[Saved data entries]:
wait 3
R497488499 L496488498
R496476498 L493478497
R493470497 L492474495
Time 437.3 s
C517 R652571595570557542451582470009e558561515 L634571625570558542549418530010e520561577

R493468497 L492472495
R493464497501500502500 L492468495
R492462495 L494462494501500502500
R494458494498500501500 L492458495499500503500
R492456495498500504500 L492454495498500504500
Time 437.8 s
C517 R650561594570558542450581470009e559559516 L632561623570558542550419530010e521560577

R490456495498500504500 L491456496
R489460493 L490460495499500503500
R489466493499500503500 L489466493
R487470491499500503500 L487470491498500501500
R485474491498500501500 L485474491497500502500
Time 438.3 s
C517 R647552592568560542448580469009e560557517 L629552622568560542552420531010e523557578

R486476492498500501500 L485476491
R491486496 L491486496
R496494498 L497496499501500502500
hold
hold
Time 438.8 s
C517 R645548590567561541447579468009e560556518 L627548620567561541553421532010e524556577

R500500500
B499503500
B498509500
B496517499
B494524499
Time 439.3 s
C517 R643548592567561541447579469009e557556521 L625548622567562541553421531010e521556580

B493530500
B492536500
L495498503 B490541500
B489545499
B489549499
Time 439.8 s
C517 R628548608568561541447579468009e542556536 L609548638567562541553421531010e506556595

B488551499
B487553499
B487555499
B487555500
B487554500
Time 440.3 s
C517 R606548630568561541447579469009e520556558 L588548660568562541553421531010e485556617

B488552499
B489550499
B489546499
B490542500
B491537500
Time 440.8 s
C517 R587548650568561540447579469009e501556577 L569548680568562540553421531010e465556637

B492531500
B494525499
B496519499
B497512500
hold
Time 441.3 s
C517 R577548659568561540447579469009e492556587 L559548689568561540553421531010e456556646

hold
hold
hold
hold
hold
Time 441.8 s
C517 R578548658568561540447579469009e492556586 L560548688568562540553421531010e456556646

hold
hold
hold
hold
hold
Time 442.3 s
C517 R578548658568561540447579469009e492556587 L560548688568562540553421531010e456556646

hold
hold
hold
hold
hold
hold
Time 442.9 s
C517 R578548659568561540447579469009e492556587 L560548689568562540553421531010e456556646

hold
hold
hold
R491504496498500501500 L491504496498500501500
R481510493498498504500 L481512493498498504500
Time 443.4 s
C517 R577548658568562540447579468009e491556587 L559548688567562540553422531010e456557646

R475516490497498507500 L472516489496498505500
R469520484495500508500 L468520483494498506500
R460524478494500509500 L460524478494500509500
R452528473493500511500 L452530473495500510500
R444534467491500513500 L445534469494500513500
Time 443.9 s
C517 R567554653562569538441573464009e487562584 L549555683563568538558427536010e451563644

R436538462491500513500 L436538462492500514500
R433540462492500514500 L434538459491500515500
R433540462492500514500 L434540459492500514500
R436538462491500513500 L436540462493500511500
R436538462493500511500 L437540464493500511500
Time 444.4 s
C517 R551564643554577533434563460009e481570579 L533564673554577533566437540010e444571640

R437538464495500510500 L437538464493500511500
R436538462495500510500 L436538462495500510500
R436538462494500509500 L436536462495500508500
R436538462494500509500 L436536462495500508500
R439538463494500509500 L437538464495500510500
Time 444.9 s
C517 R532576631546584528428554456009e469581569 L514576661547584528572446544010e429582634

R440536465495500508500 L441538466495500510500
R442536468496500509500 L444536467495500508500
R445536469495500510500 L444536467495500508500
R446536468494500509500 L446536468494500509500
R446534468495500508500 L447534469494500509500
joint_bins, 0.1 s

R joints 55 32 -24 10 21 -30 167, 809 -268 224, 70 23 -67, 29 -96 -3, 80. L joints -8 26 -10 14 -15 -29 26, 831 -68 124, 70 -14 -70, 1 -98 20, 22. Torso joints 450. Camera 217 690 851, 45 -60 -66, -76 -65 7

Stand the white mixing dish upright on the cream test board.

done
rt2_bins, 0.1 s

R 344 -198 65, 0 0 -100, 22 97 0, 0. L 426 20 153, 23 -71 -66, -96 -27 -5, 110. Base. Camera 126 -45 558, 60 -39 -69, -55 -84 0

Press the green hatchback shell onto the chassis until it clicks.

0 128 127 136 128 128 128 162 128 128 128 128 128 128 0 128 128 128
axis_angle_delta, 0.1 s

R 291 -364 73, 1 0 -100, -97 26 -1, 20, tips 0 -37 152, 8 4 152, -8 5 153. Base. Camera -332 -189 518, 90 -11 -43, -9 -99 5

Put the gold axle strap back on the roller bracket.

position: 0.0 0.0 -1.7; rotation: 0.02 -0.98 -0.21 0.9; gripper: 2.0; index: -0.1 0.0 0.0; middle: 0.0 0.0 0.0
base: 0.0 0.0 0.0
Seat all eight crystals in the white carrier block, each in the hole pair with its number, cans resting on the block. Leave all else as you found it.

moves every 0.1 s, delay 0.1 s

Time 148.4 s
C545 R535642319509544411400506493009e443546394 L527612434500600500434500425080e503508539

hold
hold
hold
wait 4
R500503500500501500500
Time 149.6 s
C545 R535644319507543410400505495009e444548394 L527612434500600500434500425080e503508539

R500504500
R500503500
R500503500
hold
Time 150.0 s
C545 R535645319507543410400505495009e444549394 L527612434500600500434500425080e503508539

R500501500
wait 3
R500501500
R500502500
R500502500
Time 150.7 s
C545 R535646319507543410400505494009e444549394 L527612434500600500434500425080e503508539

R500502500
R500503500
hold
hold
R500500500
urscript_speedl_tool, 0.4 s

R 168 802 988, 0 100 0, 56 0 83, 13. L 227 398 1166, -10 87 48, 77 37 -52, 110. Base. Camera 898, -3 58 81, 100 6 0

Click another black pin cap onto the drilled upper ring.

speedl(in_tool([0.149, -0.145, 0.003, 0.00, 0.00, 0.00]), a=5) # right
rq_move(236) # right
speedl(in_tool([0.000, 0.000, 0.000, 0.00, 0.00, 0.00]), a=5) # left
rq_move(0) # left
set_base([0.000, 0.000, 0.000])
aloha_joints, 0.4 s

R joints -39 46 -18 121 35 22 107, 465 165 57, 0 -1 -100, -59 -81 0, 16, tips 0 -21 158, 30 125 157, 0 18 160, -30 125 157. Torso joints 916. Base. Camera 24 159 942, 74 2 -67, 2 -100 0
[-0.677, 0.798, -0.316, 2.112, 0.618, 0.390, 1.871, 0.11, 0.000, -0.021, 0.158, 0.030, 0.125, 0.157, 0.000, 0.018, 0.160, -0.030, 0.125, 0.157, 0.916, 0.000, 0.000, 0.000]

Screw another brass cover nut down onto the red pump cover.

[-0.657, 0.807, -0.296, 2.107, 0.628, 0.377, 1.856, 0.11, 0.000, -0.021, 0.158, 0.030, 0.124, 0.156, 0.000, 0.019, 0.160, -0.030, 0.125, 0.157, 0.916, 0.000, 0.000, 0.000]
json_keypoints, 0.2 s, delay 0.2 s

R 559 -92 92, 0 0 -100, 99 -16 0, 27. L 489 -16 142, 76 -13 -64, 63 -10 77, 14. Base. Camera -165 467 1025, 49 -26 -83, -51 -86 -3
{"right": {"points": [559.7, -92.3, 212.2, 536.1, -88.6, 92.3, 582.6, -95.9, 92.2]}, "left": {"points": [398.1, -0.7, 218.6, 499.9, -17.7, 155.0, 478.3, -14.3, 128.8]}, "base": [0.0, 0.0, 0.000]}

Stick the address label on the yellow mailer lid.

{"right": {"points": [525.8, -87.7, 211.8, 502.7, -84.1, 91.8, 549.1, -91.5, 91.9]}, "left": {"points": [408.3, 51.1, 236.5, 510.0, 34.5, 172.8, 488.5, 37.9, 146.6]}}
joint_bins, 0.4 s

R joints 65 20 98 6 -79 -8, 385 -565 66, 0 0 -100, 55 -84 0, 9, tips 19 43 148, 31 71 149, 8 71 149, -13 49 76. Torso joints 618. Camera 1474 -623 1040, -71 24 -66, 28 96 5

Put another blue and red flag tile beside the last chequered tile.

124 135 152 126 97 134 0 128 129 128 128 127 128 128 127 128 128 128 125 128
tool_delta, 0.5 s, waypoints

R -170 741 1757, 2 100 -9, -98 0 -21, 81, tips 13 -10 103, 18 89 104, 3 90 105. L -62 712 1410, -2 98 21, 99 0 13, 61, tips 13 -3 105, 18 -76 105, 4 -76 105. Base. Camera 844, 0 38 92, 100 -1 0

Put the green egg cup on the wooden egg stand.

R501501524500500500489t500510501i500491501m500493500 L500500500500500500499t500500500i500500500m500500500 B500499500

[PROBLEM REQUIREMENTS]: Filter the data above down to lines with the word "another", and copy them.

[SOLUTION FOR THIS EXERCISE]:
Click another black pin cap onto the drilled upper ring.
Screw another brass cover nut down onto the red pump cover.
Put another blue and red flag tile beside the last chequered tile.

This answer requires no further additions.